若き聡明な草薙の領主。大切なものを守るため、心ならずも異国との戦に身を投じる。

「鬼哭く里の純恋歌」の人物イラストとイメージが少し異なっています。優しいだけではない、乱世に生きる武人としての姿を見てあげてください。

藤音(ふじね)


隼人の正室。人質同然の政略結婚であったが、彼の誠実な優しさにふれ、心から愛しあうようになる。

夫の留守を守り、自分にできる最善を尽くす。

天宮桜花(あまみやおうか)


九条家に仕える巫女。天女の末裔と言われ、破魔と癒しの力を持つ優しい少女。舞の名手。
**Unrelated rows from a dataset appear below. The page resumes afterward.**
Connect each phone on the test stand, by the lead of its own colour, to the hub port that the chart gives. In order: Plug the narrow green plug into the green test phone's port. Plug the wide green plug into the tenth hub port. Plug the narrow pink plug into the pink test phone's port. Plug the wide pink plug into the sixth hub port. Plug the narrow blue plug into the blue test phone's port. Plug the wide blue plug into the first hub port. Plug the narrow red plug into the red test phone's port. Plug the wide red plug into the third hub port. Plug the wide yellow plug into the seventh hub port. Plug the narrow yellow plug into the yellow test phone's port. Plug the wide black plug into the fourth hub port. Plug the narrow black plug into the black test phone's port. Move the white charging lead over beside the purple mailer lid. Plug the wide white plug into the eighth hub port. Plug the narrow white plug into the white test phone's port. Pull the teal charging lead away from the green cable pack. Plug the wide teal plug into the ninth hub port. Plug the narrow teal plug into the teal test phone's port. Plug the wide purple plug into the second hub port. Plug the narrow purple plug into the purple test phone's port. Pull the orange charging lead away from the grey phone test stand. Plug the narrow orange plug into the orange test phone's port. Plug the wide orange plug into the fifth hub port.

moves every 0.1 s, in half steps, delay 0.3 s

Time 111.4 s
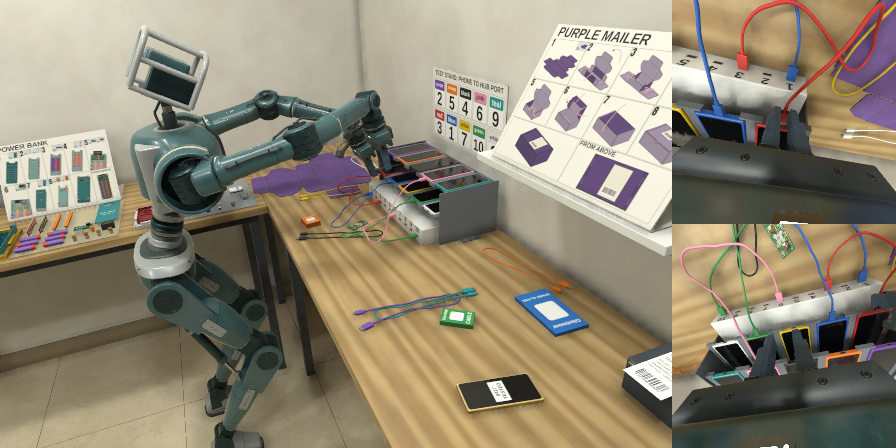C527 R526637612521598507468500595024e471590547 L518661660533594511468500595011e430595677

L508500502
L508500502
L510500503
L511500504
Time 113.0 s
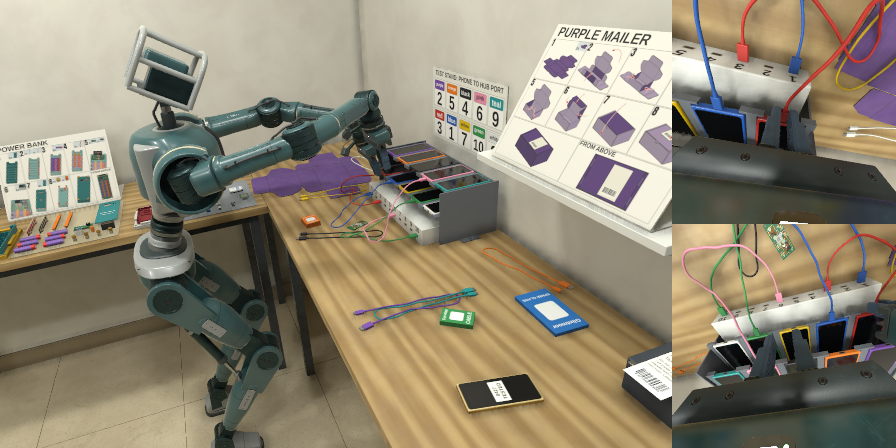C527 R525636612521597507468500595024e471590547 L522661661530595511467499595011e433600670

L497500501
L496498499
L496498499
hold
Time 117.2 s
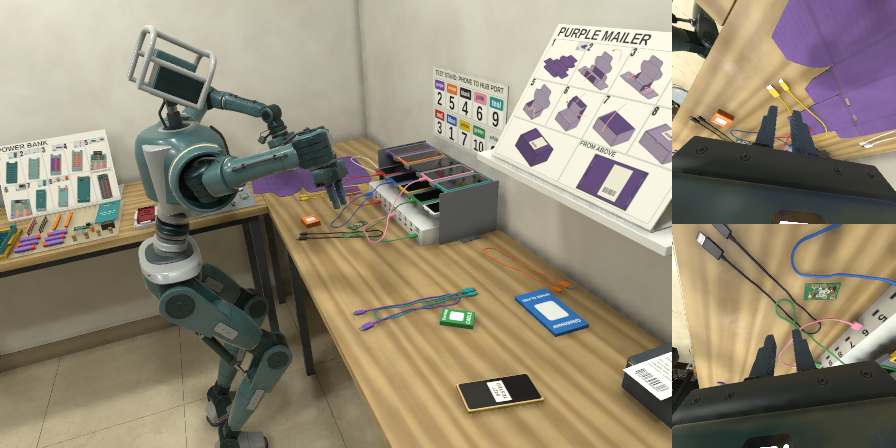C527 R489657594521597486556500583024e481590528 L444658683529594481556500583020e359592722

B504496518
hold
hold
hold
幼馴染の伊織と祝言を挙げる予定だが、後任探しが難航し、巫女の座を降りられずにいる。

桐生伊織(きりゅういおり)


桜花の婚約者。婚礼の準備がなかなか進まないのが悩みの種。

武芸に秀で、隼人の護衛として戦に赴く。

柊蘇芳(ひいらぎすおう)


隼人とはいとこだが、彼を疎んじている。美貌の武将。

帝の甥で強大な権力を持ち、その野心を異国への出兵に向ける。

阿梨(あり)


羅紗国の王女にして水軍の長。戦の渦中で隼人の運命に大きくかかわっていく。

白瑛(はくえい)


王都での残党狩りの時、隼人がわざと見逃した少年。実はその素性は……。